I’ve just been reading about wicked problems and I’m struck by the similarities between the characteristics of a complex system and how Rittel and Webber defined a wicked problem back in 1973. Jeff Conklin nicely summarises wicked problems as follows:
- You don’t understand the problem
until you have developed a solution
- . Indeed, there is no definitive statement of “The Problem.” The problem is ill-structured, an evolving set of interlocking issues and constraints. Rittel said, “One cannot understand the problem with knowing about its context; one cannot meaningfully search for information without the orientation of a solution concept; one cannot first understand, then solve.” Moreover, what “the Problem” is depends on who you ask – different stakeholders have different views about what the problem is and what constitutes an acceptable solution.
- Wicked problems have no stopping rule.
- Since there is no definitive “The Problem”, there is also no definitive “The Solution.” The problem solving process ends when you run out of resources, such as time, money, or energy, not when some optimal or “final and correct” solution emerges. Herb Simon, Nobel laureate in economics, called this “satisficing” — stopping when you have a solution that is “good enough” (Simon 1969)

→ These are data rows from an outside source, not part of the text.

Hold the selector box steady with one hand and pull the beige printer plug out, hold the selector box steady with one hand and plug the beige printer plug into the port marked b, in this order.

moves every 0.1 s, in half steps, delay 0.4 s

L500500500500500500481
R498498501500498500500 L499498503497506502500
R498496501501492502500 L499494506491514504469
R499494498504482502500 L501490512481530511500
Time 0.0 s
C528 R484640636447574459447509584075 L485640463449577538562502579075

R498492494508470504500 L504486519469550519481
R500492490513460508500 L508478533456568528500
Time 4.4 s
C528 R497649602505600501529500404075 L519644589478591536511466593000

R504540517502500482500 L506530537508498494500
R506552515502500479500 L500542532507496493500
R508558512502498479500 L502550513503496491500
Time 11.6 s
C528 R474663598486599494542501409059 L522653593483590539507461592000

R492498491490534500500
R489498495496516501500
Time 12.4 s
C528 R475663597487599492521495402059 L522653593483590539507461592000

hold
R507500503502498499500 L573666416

- Solutions to wicked problems are not right or wrong
- , simply “better,” “worse,” “good enough,” or “not good enough.” With wicked problems, the determination of solution quality is not objective and cannot be derived from following a formula. Solutions are assessed in a social context in which “many parties are equally equipped, interested, and/or entitled to judge [them],” and these judgements are likely to vary widely and depend on the stakeholders independent values and goals.
- Every wicked problem is essentially unique and novel.
- There are so many factors and conditions, all embedded in a dynamic social context, that no two wicked problems are alike, and the solutions to them will always be custom designed and fitted. Rittel: “The condition in a city constructing a subway may look similar to the conditions in San Francisco, say, … but differences in commuter habits or residential patterns may far outweigh similarities in subway layout, downtown layout, and the rest.” Over time one acquires wisdom and experience about the approach to wicked problems, but one is always a beginner in the specifics of a new wicked problem.
- Every solution to a wicked problem is a “one-shot operation,”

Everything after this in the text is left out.